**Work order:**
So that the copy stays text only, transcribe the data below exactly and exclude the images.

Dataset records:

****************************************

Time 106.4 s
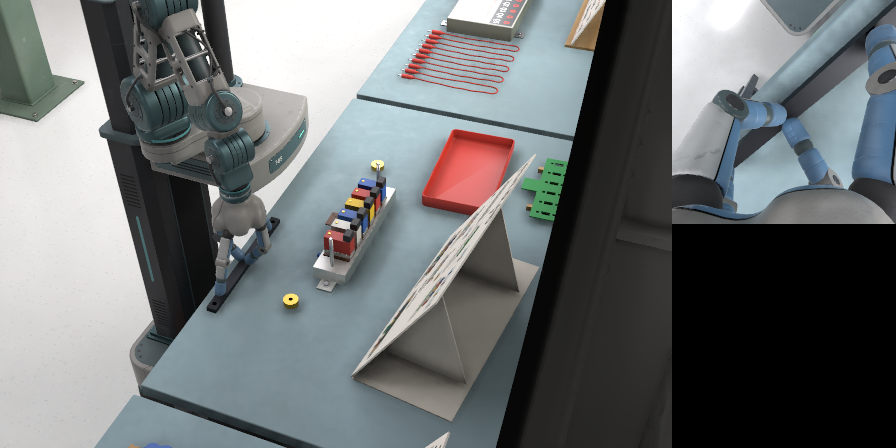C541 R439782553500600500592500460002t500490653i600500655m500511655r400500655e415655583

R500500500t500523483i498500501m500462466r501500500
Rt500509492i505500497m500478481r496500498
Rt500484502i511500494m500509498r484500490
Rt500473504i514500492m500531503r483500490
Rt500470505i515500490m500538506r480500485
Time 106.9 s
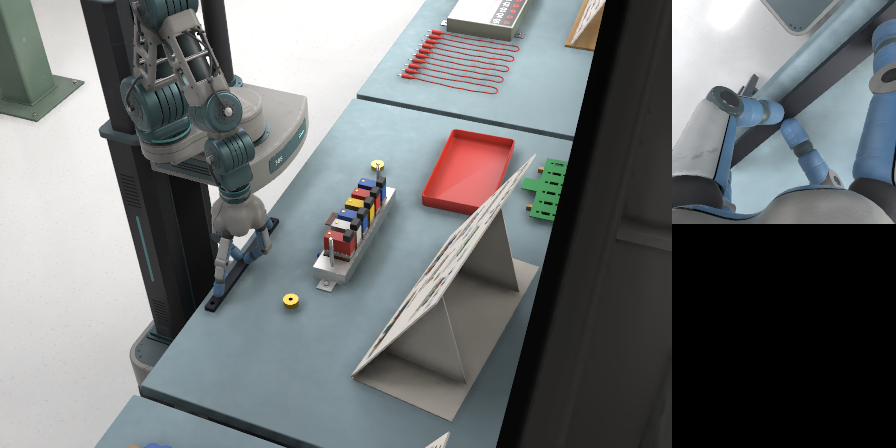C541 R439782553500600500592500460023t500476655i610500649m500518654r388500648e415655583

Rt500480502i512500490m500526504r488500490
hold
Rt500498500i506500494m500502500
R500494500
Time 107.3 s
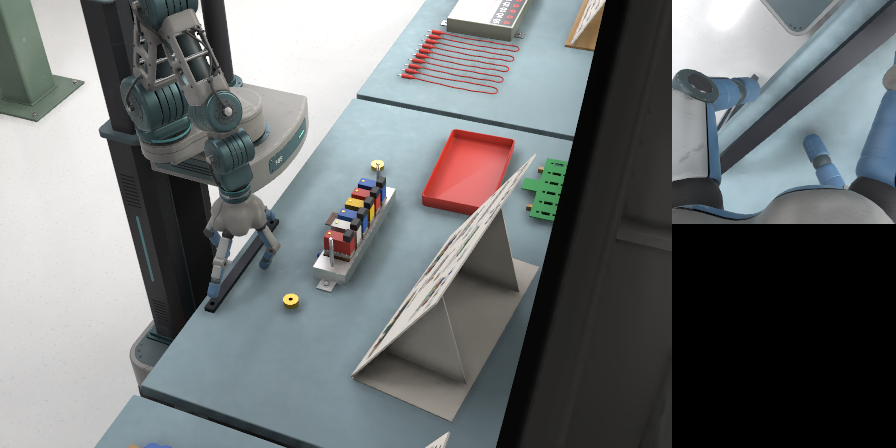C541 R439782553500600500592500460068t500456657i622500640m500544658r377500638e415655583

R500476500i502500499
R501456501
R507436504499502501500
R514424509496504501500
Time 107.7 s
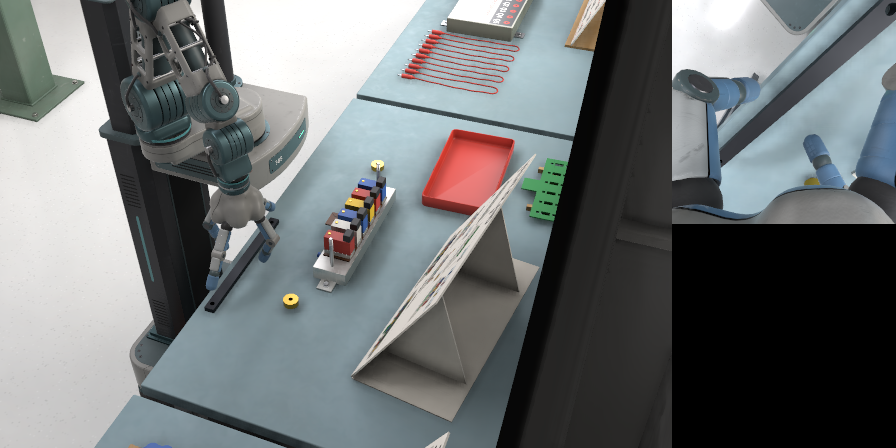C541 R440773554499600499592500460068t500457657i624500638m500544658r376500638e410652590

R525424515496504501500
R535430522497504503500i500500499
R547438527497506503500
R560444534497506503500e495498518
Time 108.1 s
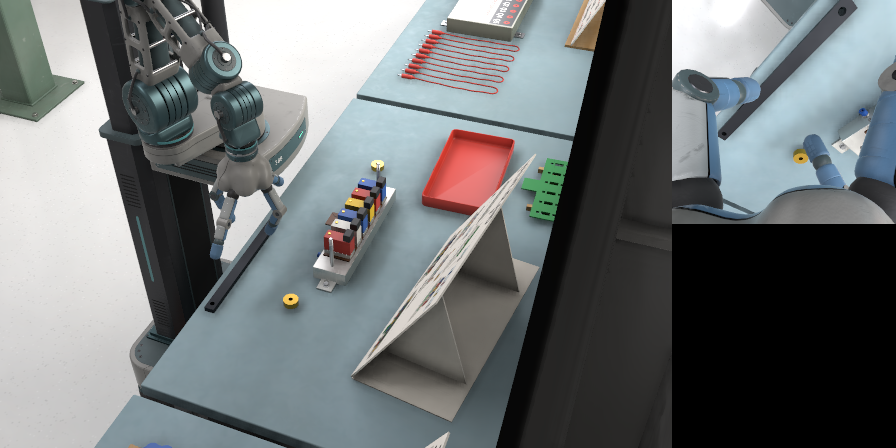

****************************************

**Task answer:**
Time 106.4 s
C541 R439782553500600500592500460002t500490653i600500655m500511655r400500655e415655583

R500500500t500523483i498500501m500462466r501500500
Rt500509492i505500497m500478481r496500498
Rt500484502i511500494m500509498r484500490
Rt500473504i514500492m500531503r483500490
Rt500470505i515500490m500538506r480500485
Time 106.9 s
C541 R439782553500600500592500460023t500476655i610500649m500518654r388500648e415655583

Rt500480502i512500490m500526504r488500490
hold
Rt500498500i506500494m500502500
R500494500
Time 107.3 s
C541 R439782553500600500592500460068t500456657i622500640m500544658r377500638e415655583

R500476500i502500499
R501456501
R507436504499502501500
R514424509496504501500
Time 107.7 s
C541 R440773554499600499592500460068t500457657i624500638m500544658r376500638e410652590

R525424515496504501500
R535430522497504503500i500500499
R547438527497506503500
R560444534497506503500e495498518
Time 108.1 s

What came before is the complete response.